Dans le domaine de la météorologie spatiale, l'ESA prévoit de réaliser le satellite provisoirement baptisé L5 (Lagrange 5) en coopération avec la NOAA (l'Agence américaine d'observation océanique et atmosphérique), qui développe un satellite similaire mais positionné à Lagrange 1. L5 sera un satellite similaire à Soho, c'est-à-dire de surveillance du Soleil. Il embarquera 9 instruments dédiés à la météorologie spatiale. Son lancement est prévu en 2025.

Éviter un nouveau « Tcheliabinsk »

En ce qui concerne la détection des géocroiseurs, l'ESA est en train de finaliser le « développement du premier des deux télescopes Oeil de mouche - Fly-Eye telescope ». Le premier exemplaire sera déployé en Sicile dès fin 2020 et le second, si son financement est approuvé, sera installé au Chili. Ensemble, ces deux télescopes couvriront la totalité du ciel, à l'exception d'une zone aveugle autour du Soleil.

Dotés d'une très large ouverture (45 sqd), ils sont conçus pour effectuer la surveillance de tous les astéroïdes « de plus de 15 mètres se dirigeant vers la Terre avec une prévision d'impact d'environ trois semaines ». Aujourd'hui, moins de 1 % de cette population est cataloguée et suivie. Cette prévision d'impact à trois semaines est un délai « suffisamment long pour mettre en sécurité les populations concernées ».

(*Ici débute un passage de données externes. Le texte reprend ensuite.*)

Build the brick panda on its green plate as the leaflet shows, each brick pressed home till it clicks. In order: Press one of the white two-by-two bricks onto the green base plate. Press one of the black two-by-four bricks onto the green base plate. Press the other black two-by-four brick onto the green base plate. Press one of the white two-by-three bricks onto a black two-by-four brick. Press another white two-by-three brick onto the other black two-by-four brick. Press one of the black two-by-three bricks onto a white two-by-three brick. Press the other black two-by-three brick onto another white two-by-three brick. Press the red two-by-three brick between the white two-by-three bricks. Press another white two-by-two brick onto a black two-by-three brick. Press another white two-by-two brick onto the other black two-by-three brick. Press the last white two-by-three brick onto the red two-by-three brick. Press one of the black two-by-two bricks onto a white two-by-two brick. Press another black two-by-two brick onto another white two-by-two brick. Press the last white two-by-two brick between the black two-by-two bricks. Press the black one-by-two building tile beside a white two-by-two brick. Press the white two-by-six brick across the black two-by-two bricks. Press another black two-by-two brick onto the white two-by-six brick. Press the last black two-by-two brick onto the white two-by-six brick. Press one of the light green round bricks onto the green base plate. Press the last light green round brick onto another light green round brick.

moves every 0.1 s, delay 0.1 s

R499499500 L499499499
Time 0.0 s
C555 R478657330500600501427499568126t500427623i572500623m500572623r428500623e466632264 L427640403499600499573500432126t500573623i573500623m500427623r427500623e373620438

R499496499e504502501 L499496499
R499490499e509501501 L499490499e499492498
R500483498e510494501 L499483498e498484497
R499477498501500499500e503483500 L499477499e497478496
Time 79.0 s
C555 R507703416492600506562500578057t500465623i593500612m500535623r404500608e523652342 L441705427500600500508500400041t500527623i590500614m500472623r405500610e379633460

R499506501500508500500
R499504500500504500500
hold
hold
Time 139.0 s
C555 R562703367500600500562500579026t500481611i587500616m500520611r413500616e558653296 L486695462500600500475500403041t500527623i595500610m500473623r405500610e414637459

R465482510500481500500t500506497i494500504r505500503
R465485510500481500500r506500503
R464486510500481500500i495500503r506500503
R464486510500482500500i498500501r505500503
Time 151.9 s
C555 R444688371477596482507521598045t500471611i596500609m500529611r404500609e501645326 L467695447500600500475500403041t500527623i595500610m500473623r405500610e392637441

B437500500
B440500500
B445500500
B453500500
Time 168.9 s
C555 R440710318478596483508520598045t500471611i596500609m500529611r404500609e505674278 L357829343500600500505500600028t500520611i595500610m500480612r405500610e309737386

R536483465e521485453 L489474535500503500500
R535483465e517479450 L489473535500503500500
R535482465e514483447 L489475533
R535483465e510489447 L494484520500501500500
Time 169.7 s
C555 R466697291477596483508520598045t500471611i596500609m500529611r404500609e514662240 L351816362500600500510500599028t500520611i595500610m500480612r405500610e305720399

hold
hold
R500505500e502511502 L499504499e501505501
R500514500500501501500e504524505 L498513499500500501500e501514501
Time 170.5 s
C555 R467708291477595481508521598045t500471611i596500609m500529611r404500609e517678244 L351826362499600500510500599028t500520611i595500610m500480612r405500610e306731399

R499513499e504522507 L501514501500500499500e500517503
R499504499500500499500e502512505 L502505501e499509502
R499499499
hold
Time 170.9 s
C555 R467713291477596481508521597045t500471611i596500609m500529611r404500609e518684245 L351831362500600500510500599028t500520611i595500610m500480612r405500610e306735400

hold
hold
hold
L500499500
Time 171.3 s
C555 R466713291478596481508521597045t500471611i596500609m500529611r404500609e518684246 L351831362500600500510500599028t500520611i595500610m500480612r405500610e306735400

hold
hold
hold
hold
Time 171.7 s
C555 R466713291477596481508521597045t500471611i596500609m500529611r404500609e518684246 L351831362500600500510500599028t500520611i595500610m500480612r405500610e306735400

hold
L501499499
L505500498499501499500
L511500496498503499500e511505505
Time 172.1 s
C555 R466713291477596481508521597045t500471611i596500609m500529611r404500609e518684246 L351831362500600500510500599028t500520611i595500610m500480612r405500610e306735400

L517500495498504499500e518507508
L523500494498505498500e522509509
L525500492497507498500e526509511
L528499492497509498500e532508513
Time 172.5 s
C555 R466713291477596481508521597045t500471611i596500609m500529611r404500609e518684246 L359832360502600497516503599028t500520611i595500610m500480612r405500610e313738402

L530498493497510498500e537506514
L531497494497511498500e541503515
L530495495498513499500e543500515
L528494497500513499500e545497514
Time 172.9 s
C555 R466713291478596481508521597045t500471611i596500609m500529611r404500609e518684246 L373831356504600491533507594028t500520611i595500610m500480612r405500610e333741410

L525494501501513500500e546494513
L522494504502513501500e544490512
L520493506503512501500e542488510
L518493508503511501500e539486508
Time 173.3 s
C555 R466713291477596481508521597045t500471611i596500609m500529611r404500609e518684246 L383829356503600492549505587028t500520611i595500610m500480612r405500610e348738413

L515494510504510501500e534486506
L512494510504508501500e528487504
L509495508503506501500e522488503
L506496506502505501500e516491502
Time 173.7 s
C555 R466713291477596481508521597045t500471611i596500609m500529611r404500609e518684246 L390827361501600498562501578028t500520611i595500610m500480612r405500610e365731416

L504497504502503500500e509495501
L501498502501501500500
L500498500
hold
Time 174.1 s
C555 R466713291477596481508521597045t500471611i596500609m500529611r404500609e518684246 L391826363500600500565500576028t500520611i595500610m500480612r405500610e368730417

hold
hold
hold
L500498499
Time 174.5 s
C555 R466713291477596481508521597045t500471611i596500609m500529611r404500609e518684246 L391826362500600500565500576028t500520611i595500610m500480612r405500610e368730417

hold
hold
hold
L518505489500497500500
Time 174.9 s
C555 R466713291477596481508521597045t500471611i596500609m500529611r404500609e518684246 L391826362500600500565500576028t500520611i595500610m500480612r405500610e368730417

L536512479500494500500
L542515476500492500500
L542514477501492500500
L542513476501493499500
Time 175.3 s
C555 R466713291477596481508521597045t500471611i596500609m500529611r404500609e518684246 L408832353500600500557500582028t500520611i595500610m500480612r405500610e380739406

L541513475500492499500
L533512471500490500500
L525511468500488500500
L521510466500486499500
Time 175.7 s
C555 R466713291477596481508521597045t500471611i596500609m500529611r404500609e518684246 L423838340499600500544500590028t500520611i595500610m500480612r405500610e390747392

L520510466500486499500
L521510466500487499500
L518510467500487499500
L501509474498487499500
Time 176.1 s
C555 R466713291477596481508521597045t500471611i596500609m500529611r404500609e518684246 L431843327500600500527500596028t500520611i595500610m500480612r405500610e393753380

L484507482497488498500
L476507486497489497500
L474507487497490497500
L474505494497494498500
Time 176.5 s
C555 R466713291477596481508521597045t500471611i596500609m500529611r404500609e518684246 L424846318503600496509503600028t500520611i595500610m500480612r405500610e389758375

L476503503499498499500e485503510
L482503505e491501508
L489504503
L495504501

Le but est d'éviter d'être surpris par un événement de type « Tcheliabinsk » quand, en février 2013, une météorite d'environ 15 mètres a explosé au-dessus de la ville de Tcheliabinsk, en Russie, provoquant d'important dégâts matériels et blessant environ un millier de personnes.

CE QU'IL FAUT RETENIR

L'ESA, l'Agence spatiale européenne, dispose d'un programme de veille spatiale qui surveille les débris spatiaux mais aussi les géocroiseurs et l'activité de la météo spatiale.

Pour surveiller les débris de petites tailles, elle dépend des capacités de surveillance des États-Unis.

La Commission européenne a pris conscience du danger que représentent ces débris. Elle finance certains programmes de l'ESA.